Oltretutto Boccia eredita, dopo la clamorosa dissociazione della Fiat e la delegittimazione dei corpi intermedi di rappresentanza che proprio Renzi ha condotto in questi anni, una realtà palesemente indebolita nella sua base associativa, nel funzionamento delle sue articolazioni periferiche, nella sua capacità di incidenza politica, nella sua stessa autorevolezza e immagine a livello di dibattito pubblico. Delegittimarla ulteriormente con l’accusa di essere troppo prona al governo, come ha fatto ieri Berlusconi, è dal punto di vista di quest’ultimo un errore politico, che rischia di alienargli quella base confindustriale – fatta in larga parte di piccoli e medi imprenditori in cerca di voce politica e di qualcuno che li rappresenti efficacemente a livello nazionale soprattutto in questa fase di crisi – alla quale il Cavaliere ha sempre saputo (e voluto) parlare, ma con la quale sta perdendo la sintonia.
Il rischio di quest’atteggiamento è, per Berlsuconi, duplice: vedere ridurre ancora di più la sua storica base di consenso; appiattirsi sempre di più, sul piano dello stile e dei contenuti, sul populismo salviniano.
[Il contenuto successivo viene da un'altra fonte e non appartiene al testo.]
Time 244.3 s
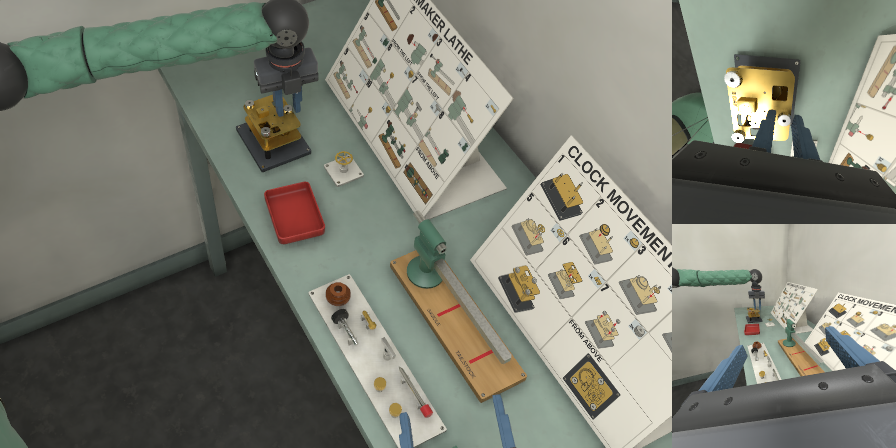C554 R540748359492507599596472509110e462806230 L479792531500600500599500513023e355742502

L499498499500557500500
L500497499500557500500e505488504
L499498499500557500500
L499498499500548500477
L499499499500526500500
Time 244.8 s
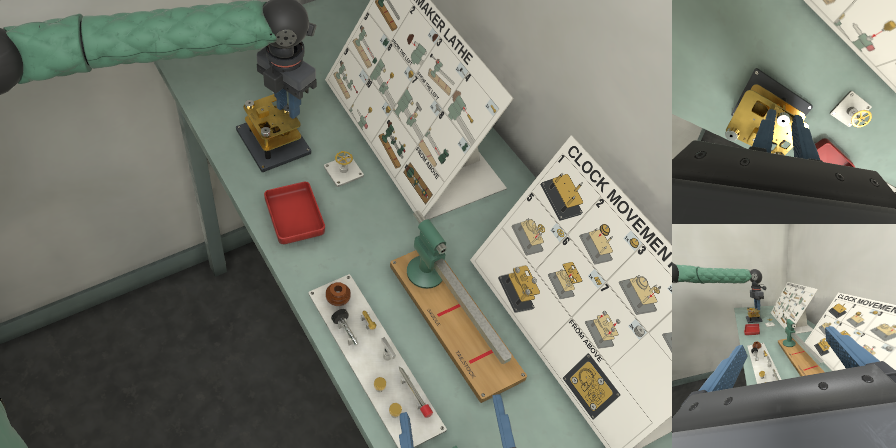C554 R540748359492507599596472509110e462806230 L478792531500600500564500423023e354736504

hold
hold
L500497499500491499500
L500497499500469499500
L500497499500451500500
Per chi ancora si considera – peraltro non senza ragioni – il capo dei moderati italiani, quella di ieri non è stata insomma un’uscita particolarmente felice, a dimostrazione della difficoltà cha ha il centrodestra, da quando Renzi si è furbescamente appropriato di molti suoi temi, a ritrovare una via politica che non lo condanni ad una sterile opposizione e ad una sconfitta annunciata.